CNS

Computational Neuroscience Laboratories

~Toward understanding brain function using a computational approach~

We aim to understand the brain function through computational neuroscience and to develop a Brain Machine Interface (BMI) for recovery of motor functions in humans as technology for IT and clinical applications.

Department of Neuroinformatics(DNI)

Decoding brain signals
Neural decoding allows us to predict mental content from measured brain signals. Our group is developing computational techniques to decode human brain signals and study information coding in the human brain. Our goal is to establish novel
communication technology that directly connects the brain and machines using decoded neural information.
●From mind-reading to brain-machine interfaces
Brain signals can be seen as ‘codes’ that encode our mental experiences. To decipher them, we combine neuroscience and machine learning methods. We are developing decoding techniques that capture the subtlety of our mental experiences and apply them to build brain-machine interfaces that control machines using decoded information.

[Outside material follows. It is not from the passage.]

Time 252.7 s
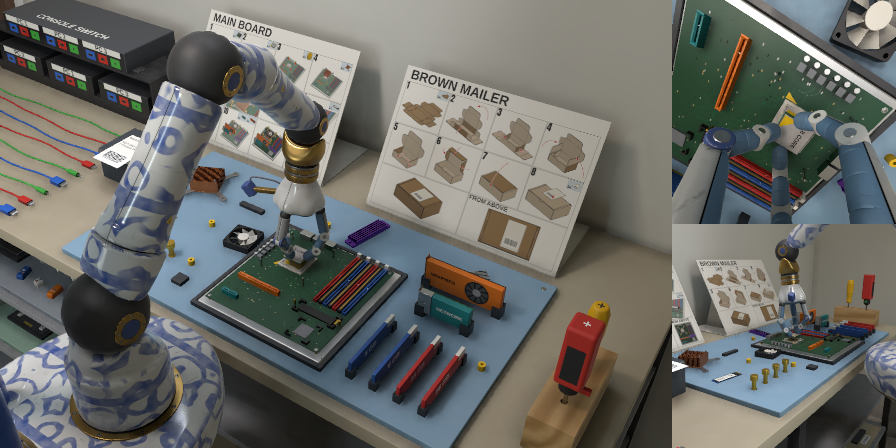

Department of Brain Robot Interface(BRI)

Connecting a brain with a robot
The goal of our study is to control robots by thoughts in the brain. This study is expected to contribute to the connection of humans and robots as a future telecommunication device and to the development of an assistive device for the recovery of
motor functions in humans. We aim to understand brain mechanisms especially those of motor control.
●Development of a robotic assistive device using brain activity
The goal of our study is to control an exoskeleton and/or a humanoid robot using brain activity. A non-invasive device to detect brain activity can only provide a limited amount of information. Therefore, we are developing a suitable autonomous controller that can complement the detected brain activity.

Department of Decoded Neurofeedback(DecNef)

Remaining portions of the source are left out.